Oak Park village staff studied the impact that Oak Park’s historic district ordinances have had on diversity and development after a request by village board members last month.
Village staff agreed to perform a study comparing the amount of building permits that the village has issued for projects inside and outside of the village’s historic districts as well as a comparison of demographic data inside and outside the districts. Staff found that there was not a significant difference in permitting outcomes or diversity progress between the three historic districts and the rest of town.
“The data collected and analyzed show that there is no significant variance between behaviors occurring within the village’s historic districts and outside of the village’s historic districts,” staff wrote in the report.
Much of the village’s land falls in one of the three historic districts — The Frank Lloyd Wright Historic District, the Gunderson Historic District and the Ridgeland Historic District.

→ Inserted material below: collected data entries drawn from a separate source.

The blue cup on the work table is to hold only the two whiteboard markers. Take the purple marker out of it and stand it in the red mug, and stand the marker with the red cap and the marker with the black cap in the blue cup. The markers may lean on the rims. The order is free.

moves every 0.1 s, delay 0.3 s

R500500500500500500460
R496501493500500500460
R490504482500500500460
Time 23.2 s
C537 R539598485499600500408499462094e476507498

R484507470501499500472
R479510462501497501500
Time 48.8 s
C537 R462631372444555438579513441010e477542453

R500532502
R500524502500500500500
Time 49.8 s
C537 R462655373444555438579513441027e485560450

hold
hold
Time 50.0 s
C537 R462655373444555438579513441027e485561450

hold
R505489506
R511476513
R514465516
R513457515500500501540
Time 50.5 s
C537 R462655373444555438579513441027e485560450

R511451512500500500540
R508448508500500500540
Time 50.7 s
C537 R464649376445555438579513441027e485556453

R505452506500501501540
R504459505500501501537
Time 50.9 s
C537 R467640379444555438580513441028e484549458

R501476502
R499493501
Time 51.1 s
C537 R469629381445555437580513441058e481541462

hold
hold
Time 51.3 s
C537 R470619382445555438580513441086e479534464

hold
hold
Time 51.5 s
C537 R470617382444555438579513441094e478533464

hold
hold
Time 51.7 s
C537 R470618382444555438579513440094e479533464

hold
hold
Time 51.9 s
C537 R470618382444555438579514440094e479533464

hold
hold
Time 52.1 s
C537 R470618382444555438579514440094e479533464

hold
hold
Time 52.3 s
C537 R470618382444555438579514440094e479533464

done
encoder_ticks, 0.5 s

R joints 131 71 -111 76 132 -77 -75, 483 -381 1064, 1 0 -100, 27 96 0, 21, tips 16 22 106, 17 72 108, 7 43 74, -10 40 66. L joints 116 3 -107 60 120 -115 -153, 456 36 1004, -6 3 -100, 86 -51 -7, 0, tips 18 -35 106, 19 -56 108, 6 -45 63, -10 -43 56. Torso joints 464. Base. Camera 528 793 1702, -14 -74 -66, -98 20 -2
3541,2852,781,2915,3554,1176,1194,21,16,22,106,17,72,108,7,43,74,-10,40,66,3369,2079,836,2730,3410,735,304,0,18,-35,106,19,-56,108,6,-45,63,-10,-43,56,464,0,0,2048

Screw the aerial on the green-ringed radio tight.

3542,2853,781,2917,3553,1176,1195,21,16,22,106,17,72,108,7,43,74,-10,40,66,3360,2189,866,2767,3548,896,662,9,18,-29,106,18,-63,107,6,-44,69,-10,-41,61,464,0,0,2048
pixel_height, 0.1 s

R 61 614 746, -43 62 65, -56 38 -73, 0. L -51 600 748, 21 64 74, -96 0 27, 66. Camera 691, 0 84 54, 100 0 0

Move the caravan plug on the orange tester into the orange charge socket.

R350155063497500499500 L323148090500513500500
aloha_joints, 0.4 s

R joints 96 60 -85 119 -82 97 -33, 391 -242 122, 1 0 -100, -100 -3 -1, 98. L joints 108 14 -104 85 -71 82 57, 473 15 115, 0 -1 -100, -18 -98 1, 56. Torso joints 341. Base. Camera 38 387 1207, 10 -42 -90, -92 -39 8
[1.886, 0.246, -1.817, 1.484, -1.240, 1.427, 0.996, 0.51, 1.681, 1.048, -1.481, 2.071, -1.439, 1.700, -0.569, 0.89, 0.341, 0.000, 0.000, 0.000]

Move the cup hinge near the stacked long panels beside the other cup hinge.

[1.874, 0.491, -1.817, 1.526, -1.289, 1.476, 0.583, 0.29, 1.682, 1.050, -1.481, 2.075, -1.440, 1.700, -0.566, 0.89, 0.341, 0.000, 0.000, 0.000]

The study was meant to show whether red tape associated with the neighborhoods’ historic district status has had a chilling effect on development. The study found that it takes about one day longer on average for the village to issue building permits to projects in a historic district, based on permitting records dating back to 2021.
There is an extra bureaucratic administrative process associated with obtaining building permits in the historic district. Projects in historic districts that need village approval include changes of the exterior appearance of any building, construction of any new building and relocation or demolition of any building, structure, site, object, or improvement.
Oak Park’s 11-member Historic Preservation Commission sometimes reviews building permit applications for exterior alterations, additions, new construction and full or partial demolition of properties located within the historic districts or at designated historic landmarks, according to the village. But 95% of projects are approved by village staff without commission involvement, according to village documents.
Trustees Derek Eder and Cory Wesley sponsored the motion to request the study in April. The move rose from board discussion of the village’s “Shape Oak Park” plan, a cross-department strategic effort aimed at increasing “missing middle” multi-family housing access in the village through zoning reforms.
“That led to many more questions, so I’m coming at this from the perspective of wanting to learn more,” Eder said. “I’m not against historic districts or historic preservation. They serve an important function of maintaining our landmarks and history. But just like any policy tool, they can be dialed too much in one direction or another. I want to use as much data as we can to understand how these districts have been impacting our village.”
“We’re looking to follow the data, if we find that the districts have no impact that’s great too.”
Village staff found that historic districts had more missing middle housing, which is defined as a range of house-scale buildings with multiple units, as they were historically not impacted by 20th century zoning code changes that discouraged that type of housing from being built in other parts of the village.
The staff report also tabbed the Ridgeland Historic District as the most “affordable” and “diverse” part of Oak Park while the center of the Frank Lloyd Wright district has remained the “wealthiest part of Oak Park, since its founding.”
“As research has shown overwhelmingly at the national level, the research at the Oak Park level has shown that the historic districts are diverse, more so in the Ridgeland historic district, which is the most diverse part of Oak Park,” staff wrote. “This research shows that historic districts have had the highest levels of diversification or increases in diversity, depending on the district, and that indeed the village’s overall increased diversity levels were led by historic districts.”